Being embattled suits Lord Sugar. Slim and sprightly, he guides me around the institution that sparked this controversy. Inside as well as out, it appears, his integration hasn't been seamless. They have this image of me as a brusque, ignorant cockney, but I have been underestimated many times in my career and I have always proved people wrong. Maybe it's the football badinage he exchanges with the reception staff, or the way he introduces me to fellow Labour peer, Lord Janner, when we sit down to lunch in the Peer's Dining Room, as his mistress, joking: "Everyone has to have one here, don't they?
It was in May this year, during one of the daily mile bike-rides he goes on when staying at his holiday home in Marbella, that Sugar got a call from the Prime Minister, with whom he has worked closely for the past decade on enterprise road shows and as a member of the Business Council. A ministerial appointment would have been impossible: with his 25 companies, Sir Alan, as he was then, had too many business and television interests to have the necessary impartiality.
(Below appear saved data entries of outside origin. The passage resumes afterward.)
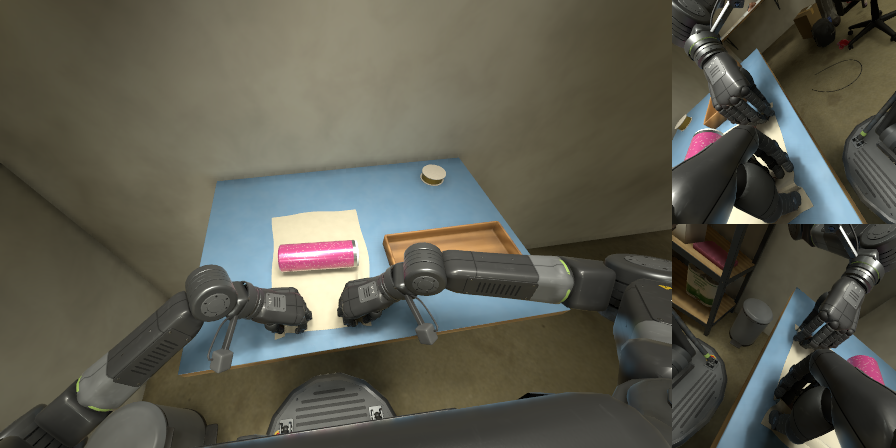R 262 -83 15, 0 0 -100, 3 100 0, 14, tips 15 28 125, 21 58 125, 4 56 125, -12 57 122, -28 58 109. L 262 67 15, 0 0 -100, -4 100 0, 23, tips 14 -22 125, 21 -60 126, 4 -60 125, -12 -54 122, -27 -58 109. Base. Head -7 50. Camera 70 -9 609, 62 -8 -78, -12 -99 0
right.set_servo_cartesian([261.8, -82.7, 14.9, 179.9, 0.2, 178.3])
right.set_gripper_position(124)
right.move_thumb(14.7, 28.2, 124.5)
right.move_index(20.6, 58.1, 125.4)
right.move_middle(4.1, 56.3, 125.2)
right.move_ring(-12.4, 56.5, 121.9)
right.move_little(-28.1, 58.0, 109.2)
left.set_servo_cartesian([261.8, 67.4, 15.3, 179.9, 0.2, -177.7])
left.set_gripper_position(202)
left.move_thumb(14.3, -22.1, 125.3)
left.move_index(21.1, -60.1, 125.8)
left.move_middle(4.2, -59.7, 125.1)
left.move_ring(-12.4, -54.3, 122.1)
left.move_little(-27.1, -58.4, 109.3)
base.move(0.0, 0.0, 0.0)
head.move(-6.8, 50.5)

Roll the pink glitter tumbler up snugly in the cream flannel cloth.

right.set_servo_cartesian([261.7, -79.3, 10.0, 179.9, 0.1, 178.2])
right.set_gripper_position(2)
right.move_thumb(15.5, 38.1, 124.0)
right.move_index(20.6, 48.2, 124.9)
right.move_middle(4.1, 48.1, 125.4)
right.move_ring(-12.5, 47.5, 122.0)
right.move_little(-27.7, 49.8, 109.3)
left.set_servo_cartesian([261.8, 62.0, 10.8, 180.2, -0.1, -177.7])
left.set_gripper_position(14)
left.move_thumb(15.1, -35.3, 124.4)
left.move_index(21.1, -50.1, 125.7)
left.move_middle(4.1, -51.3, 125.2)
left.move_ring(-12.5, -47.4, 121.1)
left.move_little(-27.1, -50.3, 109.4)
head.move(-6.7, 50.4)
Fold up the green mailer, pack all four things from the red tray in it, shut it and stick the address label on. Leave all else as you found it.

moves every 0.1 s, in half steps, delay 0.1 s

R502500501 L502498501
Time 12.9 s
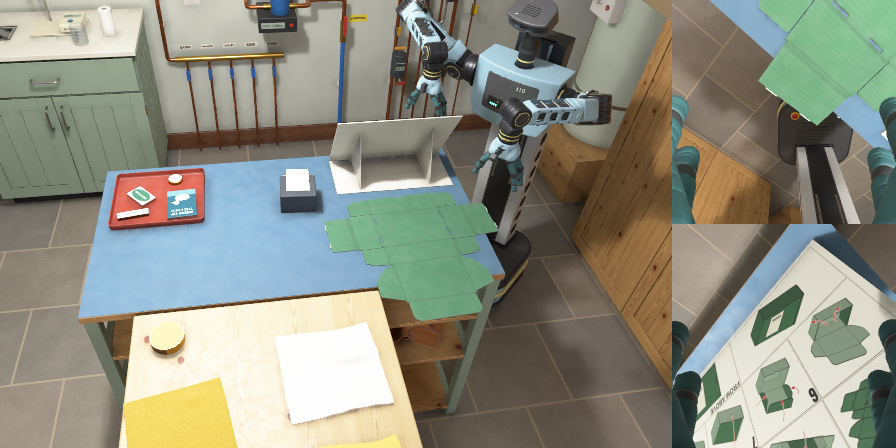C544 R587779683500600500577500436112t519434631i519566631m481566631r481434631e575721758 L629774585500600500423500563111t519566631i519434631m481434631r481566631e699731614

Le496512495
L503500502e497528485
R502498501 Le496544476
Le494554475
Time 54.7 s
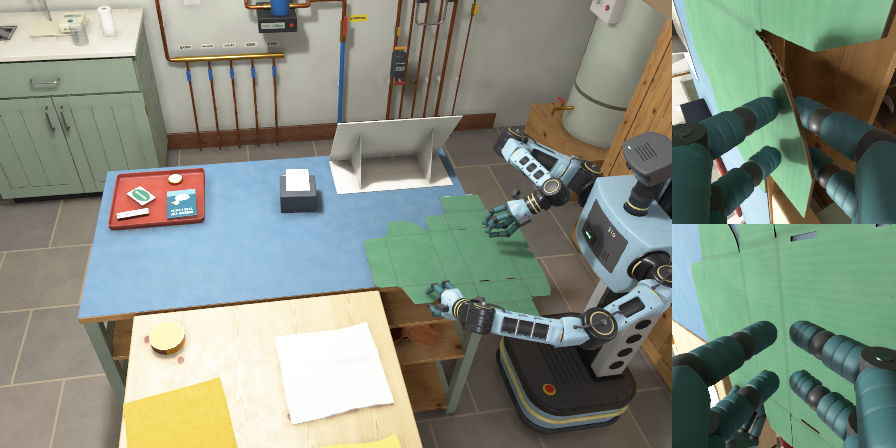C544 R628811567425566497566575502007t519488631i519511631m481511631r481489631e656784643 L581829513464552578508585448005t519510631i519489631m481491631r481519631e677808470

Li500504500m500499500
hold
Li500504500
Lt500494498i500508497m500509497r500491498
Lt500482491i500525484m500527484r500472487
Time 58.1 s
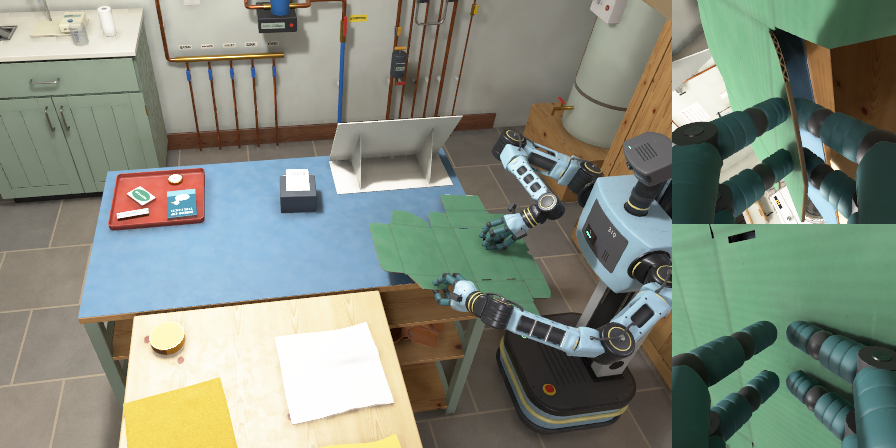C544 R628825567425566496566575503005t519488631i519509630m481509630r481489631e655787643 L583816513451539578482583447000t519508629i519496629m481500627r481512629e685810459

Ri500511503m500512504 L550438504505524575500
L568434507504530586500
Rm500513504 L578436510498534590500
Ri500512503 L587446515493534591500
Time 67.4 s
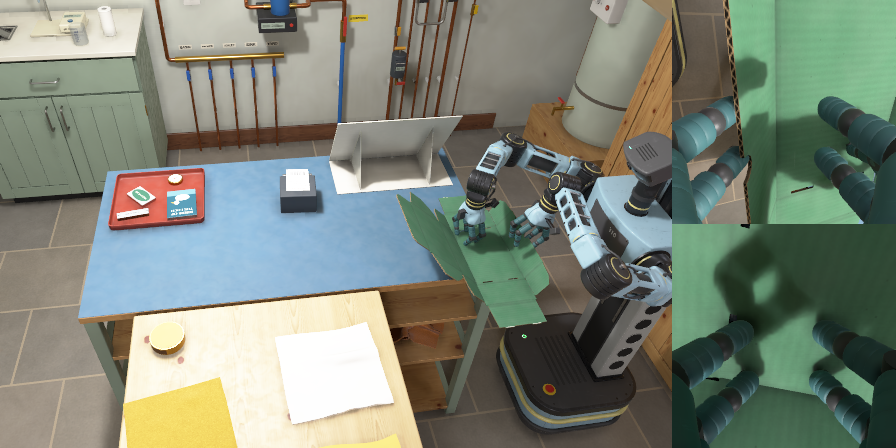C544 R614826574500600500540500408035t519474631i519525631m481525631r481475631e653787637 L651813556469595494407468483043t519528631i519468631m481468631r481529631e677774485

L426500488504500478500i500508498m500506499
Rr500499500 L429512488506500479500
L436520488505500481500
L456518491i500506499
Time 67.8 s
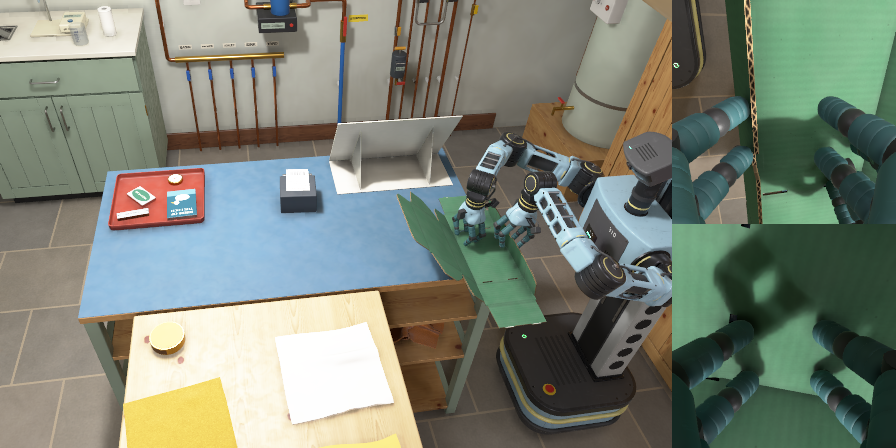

I thought of my mum and dad and growing up in that council house in Clapton⦠and I decided to call myself Lord Sugar of Clapton. We're there to make sure that the government does what it is supposed to do. Although the media concentrated on the "conflict of interest" issues they maintained could be problematic The Apprentice has been rescheduled to avoid clashing with the general election , a storm of a different kind was brewing within the Palace of Westminster.